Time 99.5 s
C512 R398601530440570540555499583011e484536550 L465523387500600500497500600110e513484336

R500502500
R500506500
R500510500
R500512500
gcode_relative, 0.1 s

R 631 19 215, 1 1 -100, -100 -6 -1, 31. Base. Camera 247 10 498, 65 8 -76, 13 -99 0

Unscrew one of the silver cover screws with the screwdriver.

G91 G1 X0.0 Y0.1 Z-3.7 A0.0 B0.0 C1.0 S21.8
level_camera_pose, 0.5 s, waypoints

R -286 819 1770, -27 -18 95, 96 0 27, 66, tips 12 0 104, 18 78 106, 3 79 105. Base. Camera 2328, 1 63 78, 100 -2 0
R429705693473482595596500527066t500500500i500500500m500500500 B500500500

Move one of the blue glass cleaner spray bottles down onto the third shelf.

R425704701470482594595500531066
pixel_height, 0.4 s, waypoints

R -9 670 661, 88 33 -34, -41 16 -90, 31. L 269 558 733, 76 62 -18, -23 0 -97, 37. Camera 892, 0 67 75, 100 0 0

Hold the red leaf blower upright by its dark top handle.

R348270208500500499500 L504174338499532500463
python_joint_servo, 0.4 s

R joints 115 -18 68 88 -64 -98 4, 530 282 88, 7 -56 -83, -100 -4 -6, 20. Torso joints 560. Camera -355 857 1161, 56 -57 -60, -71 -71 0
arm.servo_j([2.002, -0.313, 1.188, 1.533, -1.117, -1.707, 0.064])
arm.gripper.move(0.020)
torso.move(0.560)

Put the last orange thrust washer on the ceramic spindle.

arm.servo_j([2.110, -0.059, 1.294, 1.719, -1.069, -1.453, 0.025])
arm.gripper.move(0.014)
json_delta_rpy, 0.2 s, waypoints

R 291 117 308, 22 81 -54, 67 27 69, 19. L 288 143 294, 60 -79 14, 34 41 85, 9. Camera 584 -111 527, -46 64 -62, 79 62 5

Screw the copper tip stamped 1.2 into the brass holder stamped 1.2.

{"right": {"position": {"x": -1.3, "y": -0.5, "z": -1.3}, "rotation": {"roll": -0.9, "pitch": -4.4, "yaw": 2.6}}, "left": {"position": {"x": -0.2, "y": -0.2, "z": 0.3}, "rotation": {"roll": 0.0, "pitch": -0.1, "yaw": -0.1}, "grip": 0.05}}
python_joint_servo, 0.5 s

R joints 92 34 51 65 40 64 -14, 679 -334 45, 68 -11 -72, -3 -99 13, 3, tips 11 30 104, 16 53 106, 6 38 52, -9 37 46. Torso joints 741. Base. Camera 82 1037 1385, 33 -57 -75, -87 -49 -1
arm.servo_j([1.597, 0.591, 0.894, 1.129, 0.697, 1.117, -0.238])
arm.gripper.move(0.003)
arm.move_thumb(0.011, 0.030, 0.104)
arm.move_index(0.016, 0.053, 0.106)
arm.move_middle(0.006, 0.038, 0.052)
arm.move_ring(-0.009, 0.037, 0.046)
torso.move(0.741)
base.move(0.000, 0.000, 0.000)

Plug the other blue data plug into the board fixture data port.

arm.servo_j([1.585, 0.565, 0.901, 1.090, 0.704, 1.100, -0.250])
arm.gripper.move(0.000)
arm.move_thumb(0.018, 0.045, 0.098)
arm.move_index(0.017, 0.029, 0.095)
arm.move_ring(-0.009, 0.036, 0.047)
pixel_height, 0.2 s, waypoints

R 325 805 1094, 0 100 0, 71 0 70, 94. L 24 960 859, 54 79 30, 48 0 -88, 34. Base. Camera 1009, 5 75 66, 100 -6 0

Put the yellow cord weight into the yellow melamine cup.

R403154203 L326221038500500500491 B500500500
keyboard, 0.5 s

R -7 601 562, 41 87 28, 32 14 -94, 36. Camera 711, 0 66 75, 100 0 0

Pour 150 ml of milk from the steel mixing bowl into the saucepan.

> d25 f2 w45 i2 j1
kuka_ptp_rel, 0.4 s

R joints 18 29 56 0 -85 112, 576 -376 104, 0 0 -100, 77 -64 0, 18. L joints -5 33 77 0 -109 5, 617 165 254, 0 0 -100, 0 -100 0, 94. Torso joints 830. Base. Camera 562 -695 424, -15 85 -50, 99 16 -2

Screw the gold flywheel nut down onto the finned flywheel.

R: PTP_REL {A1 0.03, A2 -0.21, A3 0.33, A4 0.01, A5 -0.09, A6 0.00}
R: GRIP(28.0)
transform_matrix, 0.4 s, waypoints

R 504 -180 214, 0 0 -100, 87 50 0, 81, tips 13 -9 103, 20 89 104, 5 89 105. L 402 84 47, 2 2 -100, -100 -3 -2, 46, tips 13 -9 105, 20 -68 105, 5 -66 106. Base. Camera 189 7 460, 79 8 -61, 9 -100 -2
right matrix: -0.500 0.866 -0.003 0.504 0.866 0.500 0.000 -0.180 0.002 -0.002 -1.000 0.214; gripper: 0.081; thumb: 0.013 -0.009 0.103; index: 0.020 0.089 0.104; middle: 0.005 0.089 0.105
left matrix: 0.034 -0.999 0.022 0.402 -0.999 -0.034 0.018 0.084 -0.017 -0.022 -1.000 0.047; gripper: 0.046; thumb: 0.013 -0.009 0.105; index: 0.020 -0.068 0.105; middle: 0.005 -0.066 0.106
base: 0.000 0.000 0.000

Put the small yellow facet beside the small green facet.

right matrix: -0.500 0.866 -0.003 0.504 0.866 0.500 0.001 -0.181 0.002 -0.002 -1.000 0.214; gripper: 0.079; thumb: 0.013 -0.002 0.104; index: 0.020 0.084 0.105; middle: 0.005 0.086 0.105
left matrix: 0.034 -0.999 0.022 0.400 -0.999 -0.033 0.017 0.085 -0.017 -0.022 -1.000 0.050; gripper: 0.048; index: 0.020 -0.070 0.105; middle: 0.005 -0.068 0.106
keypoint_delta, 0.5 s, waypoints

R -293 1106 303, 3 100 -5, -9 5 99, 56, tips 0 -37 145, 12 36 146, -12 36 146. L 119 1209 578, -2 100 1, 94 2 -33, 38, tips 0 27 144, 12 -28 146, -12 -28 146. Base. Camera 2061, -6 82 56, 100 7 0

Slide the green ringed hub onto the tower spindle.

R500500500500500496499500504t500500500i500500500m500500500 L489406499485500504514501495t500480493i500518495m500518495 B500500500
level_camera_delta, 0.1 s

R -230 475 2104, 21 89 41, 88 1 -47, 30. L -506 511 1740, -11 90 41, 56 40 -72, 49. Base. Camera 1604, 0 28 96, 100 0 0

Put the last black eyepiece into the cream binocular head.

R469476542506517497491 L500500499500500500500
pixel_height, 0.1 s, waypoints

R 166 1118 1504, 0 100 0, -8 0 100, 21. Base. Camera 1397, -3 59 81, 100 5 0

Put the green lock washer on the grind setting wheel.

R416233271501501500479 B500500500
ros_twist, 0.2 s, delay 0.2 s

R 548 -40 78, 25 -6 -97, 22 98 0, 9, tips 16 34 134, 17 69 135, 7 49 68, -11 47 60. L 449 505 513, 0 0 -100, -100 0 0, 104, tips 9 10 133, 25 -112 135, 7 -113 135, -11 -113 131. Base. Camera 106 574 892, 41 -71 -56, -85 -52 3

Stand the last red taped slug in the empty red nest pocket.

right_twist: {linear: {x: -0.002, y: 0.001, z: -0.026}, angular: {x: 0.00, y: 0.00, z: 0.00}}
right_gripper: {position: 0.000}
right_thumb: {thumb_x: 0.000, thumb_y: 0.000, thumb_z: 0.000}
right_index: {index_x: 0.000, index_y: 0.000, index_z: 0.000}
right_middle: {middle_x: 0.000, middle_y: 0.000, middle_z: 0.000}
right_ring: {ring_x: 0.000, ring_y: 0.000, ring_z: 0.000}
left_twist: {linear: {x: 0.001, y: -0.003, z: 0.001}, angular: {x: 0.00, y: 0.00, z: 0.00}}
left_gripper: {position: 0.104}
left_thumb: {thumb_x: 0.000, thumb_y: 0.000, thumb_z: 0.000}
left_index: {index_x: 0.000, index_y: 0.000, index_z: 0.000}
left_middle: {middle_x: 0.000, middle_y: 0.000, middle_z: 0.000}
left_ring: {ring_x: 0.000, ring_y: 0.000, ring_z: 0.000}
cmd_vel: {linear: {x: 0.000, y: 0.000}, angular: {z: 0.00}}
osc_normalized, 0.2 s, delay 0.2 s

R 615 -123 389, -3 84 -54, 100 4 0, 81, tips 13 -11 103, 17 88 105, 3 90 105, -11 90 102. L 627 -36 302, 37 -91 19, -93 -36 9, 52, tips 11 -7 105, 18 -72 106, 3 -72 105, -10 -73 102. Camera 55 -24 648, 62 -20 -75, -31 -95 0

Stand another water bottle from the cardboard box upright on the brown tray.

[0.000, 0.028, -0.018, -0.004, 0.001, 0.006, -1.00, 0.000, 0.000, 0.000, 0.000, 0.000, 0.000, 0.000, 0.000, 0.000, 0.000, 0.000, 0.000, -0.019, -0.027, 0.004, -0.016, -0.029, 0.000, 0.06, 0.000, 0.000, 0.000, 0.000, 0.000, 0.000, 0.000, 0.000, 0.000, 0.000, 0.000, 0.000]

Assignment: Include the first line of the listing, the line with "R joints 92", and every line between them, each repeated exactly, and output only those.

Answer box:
Time 99.5 s
C512 R398601530440570540555499583011e484536550 L465523387500600500497500600110e513484336

R500502500
R500506500
R500510500
R500512500
gcode_relative, 0.1 s

R 631 19 215, 1 1 -100, -100 -6 -1, 31. Base. Camera 247 10 498, 65 8 -76, 13 -99 0

Unscrew one of the silver cover screws with the screwdriver.

G91 G1 X0.0 Y0.1 Z-3.7 A0.0 B0.0 C1.0 S21.8
level_camera_pose, 0.5 s, waypoints

R -286 819 1770, -27 -18 95, 96 0 27, 66, tips 12 0 104, 18 78 106, 3 79 105. Base. Camera 2328, 1 63 78, 100 -2 0
R429705693473482595596500527066t500500500i500500500m500500500 B500500500

Move one of the blue glass cleaner spray bottles down onto the third shelf.

R425704701470482594595500531066
pixel_height, 0.4 s, waypoints

R -9 670 661, 88 33 -34, -41 16 -90, 31. L 269 558 733, 76 62 -18, -23 0 -97, 37. Camera 892, 0 67 75, 100 0 0

Hold the red leaf blower upright by its dark top handle.

R348270208500500499500 L504174338499532500463
python_joint_servo, 0.4 s

R joints 115 -18 68 88 -64 -98 4, 530 282 88, 7 -56 -83, -100 -4 -6, 20. Torso joints 560. Camera -355 857 1161, 56 -57 -60, -71 -71 0
arm.servo_j([2.002, -0.313, 1.188, 1.533, -1.117, -1.707, 0.064])
arm.gripper.move(0.020)
torso.move(0.560)

Put the last orange thrust washer on the ceramic spindle.

arm.servo_j([2.110, -0.059, 1.294, 1.719, -1.069, -1.453, 0.025])
arm.gripper.move(0.014)
json_delta_rpy, 0.2 s, waypoints

R 291 117 308, 22 81 -54, 67 27 69, 19. L 288 143 294, 60 -79 14, 34 41 85, 9. Camera 584 -111 527, -46 64 -62, 79 62 5

Screw the copper tip stamped 1.2 into the brass holder stamped 1.2.

{"right": {"position": {"x": -1.3, "y": -0.5, "z": -1.3}, "rotation": {"roll": -0.9, "pitch": -4.4, "yaw": 2.6}}, "left": {"position": {"x": -0.2, "y": -0.2, "z": 0.3}, "rotation": {"roll": 0.0, "pitch": -0.1, "yaw": -0.1}, "grip": 0.05}}
python_joint_servo, 0.5 s

R joints 92 34 51 65 40 64 -14, 679 -334 45, 68 -11 -72, -3 -99 13, 3, tips 11 30 104, 16 53 106, 6 38 52, -9 37 46. Torso joints 741. Base. Camera 82 1037 1385, 33 -57 -75, -87 -49 -1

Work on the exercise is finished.